SE FILMER POUR DENOUER LES GORGES: YANOCK LAHENS

Mon utopie a les yeux de Nadia, de Makenson, de Feguens. Le sourire de Gaétan, d'Erncia, de Peter, d'Eslain. La vitalité de Lissa, de Samy, de Narcisse, de Dady.

Depuis deux ans, je travaille avec des jeunes de milieux sociaux différents dans le cadre de projets de documentaires. C'est un choix dans un pays où ceux d'en haut, ceux d'en bas et ceux du milieu s'ignorent les uns les autres. Je travaille avec peu de moyens. La taille de mes projets le permet, évidemment. Mais c'est aussi un choix dans un pays où la logique de l'aide peut pervertir aussi bien ceux qui la donnent que ceux qui la reçoivent.
Après le séisme, nous avons rapidement mis sur pied une équipe multidisciplinaire pour mener à bien un atelier. Elle est composée d'un psychologue, Ronald, d'une professeure de cinéma canadienne, Yolaine, d'un jeune cinéaste haïtien, André, qui a fait ses premières armes dans des projets sociaux dans le quartier populaire de Carrefour Feuilles, d'un jeune peintre et photographe, Philippe. Je me rends avec Yolaine pour la première fois à la mi-février dans le camp du Club de Pétionville, le plus grand et le plus peuplé de la zone métropolitaine. J'y rencontre le pasteur Saint-Cyr, qui ne se contente pas de s'occuper du rachat des âmes mais sert d'interface entre la population haïtienne et les dix-sept organisations qui interviennent dans le camp. Il me présente douze adolescents. Ils sont peu bavards, leurs yeux scrutent. Je connais cette méfiance instinctive, légitime, derrière laquelle pointent toujours malgré tout la curiosité et l'espoir.
Les jeunes arrivent le matin du 27 février, chaussés de sandales, les pieds blancs de poussière, les garçons vêtus de bermudas et de grands tee-shirts ; les filles, elles, n'ont pas renoncé à être belles. Même dans le camp, les clivages sont là : deux d'entre eux sont des francophones qui feraient pâlir des jeunes des meilleurs lycées de France, d'autres manient le français avec difficulté, d'autres sont des créolophones unilingues. On commence par une thérapie de groupe pour que les adolescents se délestent de leur trauma du 12 janvier. L'investissement émotionnel de ce matin-là est intense.

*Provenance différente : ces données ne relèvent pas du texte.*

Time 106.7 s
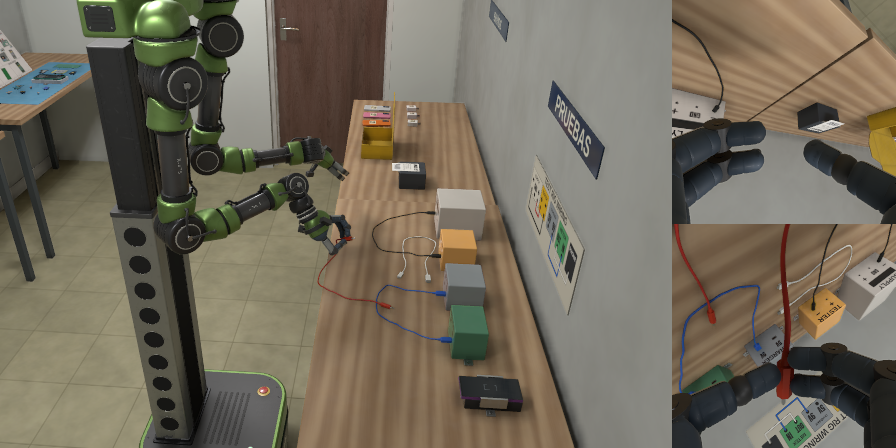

Certains ont perdu des parents, des amis, des camarades de classe, des voisins.

Les mots finiront par sortir des gorges nouées. Des larmes coulent le long des joues. L'équipe est émue, silencieuse jusqu'au recueillement. C'est la première fois que ces adolescents parlent de leur souffrance de manière aussi libre, aussi ouverte. La séance se terminera sur les paroles de Gaëtan, qui n'a perdu aucun parent ou ami mais se dit hanté jusque dans son sommeil par deux yeux qu'il a entrevus sous les décombres et par une voix qui sortait des gravats pour demander de l'aide : " Mon petit, je t'en supplie, sors-moi de là. " Il a tout fait, trois jours durant, pour sauver cette personne dont la voix faiblissait et dont les yeux s'éteignaient. Au matin du quatrième jour, il n'a plus entendu la voix et n'a vu qu'un front baissé. Depuis, il ne peut plus passer dans cette rue.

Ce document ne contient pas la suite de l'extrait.